We had as much driving fun with the Leaf as we've had in a long time, because it is so very different from the normal and usual. The electric motor provides tons of silent torque to get away from stoplights, and still has plenty of power for 40-70 mph passing maneuvers. And it will go better than 90 mph on level roads. If your goal is hypermiling, getting the absolute most out of each battery charge, the instruments will help you all the way, including one at the top left that first completes a circle and then grows virtual trees as you drive.
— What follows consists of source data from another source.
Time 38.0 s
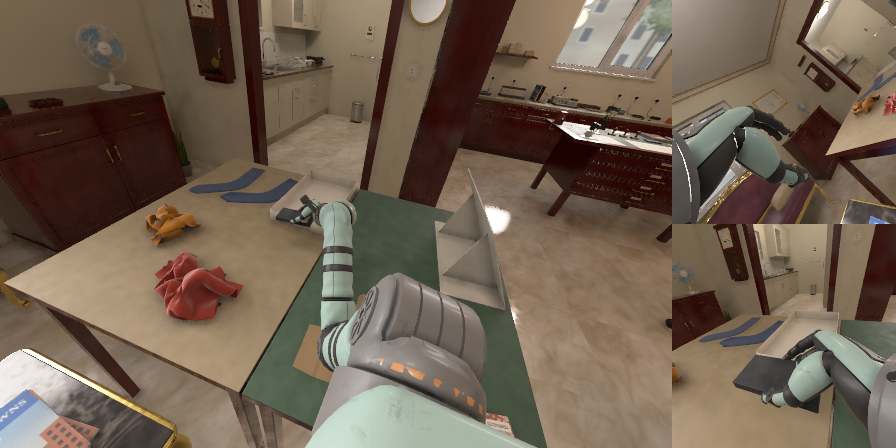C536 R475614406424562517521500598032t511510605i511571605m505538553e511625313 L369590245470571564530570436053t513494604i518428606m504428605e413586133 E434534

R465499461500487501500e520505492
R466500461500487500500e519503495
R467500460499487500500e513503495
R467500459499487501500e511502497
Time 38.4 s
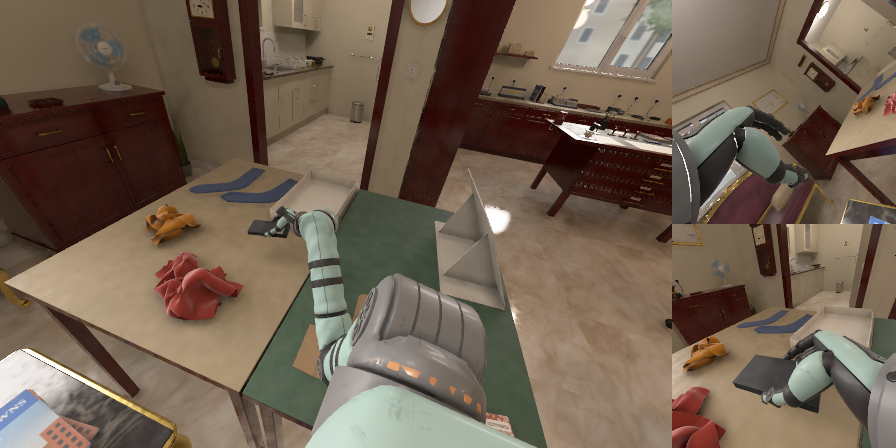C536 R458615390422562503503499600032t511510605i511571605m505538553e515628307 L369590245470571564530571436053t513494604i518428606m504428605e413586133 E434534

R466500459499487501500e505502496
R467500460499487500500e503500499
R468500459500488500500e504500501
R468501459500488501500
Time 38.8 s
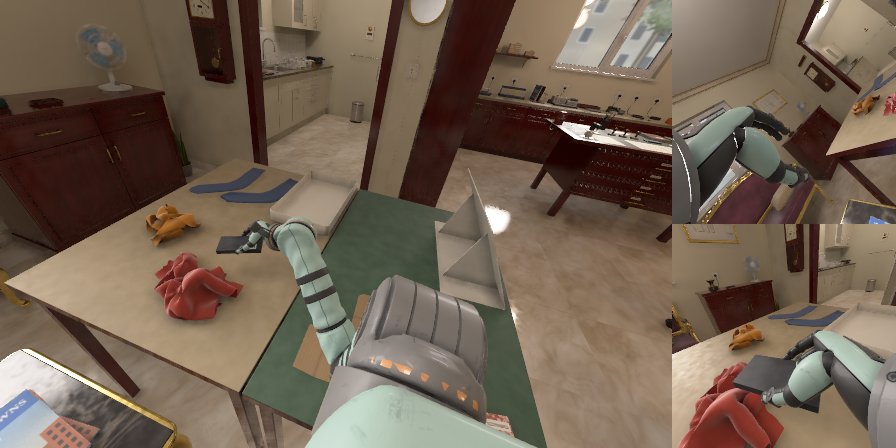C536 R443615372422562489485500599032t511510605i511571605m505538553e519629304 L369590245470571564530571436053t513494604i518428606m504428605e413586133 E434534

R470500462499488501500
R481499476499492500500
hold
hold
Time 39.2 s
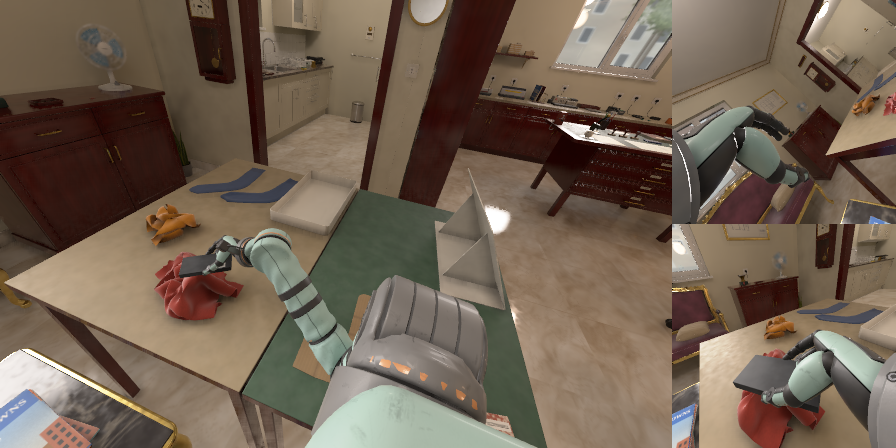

The operating guts of the Nissan Leaf are a 600-pound laminated lithium-ion battery made up in a series of four cells to a module, and 48 modules, for a total of 192 batteries in the pack, made for Nissan by its battery partner, NEC of Japan. It uses a combination of lithium ion, manganese and graphite to generate electricity, which means there are no hazardous materials in the battery itself, and the flat battery, centered in the car under the floor for best handling, is permanently sealed and encased in a thick aluminum case.
The battery is capable of 90 kilowatts of power with a capacity of 4 kilowatt-hours, and will be warranted or eight years or 100,000 miles of operation. Through an elaborate electronic control system, the battery connects to a synchronous AC electric motor rated at 80 kilowatts and 280 Newton-meters (or 207 foot-pounds) of torque. The onboard battery charger, which comes into play automatically every time the accelerator pedal is released or the brake pedal is applied, through regenerative braking, is rated at 3.3 kilowatts.
The underpinnings of the welded unibody chassis are mostly derived from Nissan's worldwide network of B-sized cars like the Versa, with struts up front and a torsion beam suspension at the rear, simple, cheap to build, and largely effective. Everything in the car operates electrically, from the A/C system to the power steering, and it all works very well as a package. It turns in with authority, makes, quick left-right transitions, brakes very well, and in general drives like a normal Nissan small car.
Although design is subjective, we think the Leaf is really cute, with a combination of Japanese Nissan and French Renault design ideas inside and out, and it is not a small car, even though it looks small, as EPA rates it bigger than 100 cubic feet inside, qualifying it as a compact car. There is room for six-footers front and rear, and a very good storage trunk.